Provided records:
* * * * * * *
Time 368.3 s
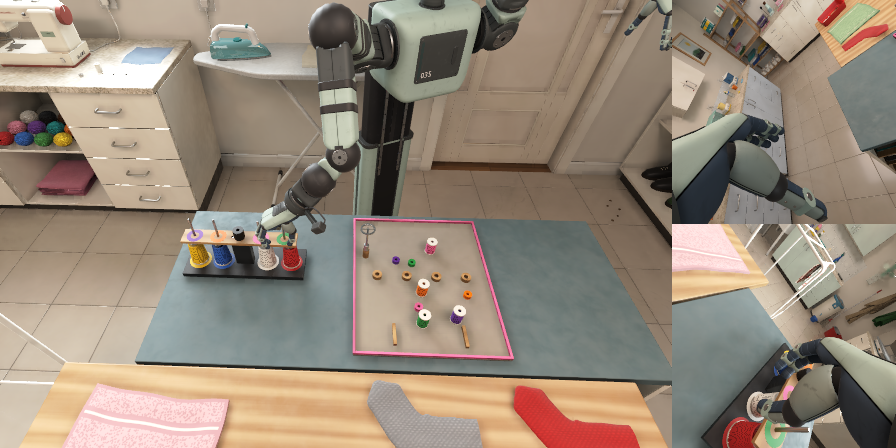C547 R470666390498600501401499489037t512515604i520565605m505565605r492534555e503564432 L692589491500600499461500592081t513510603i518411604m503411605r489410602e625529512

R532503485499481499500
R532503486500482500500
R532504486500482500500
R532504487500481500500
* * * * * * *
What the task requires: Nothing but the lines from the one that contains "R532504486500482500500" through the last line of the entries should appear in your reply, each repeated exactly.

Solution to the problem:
R532504486500482500500
R532504487500481500500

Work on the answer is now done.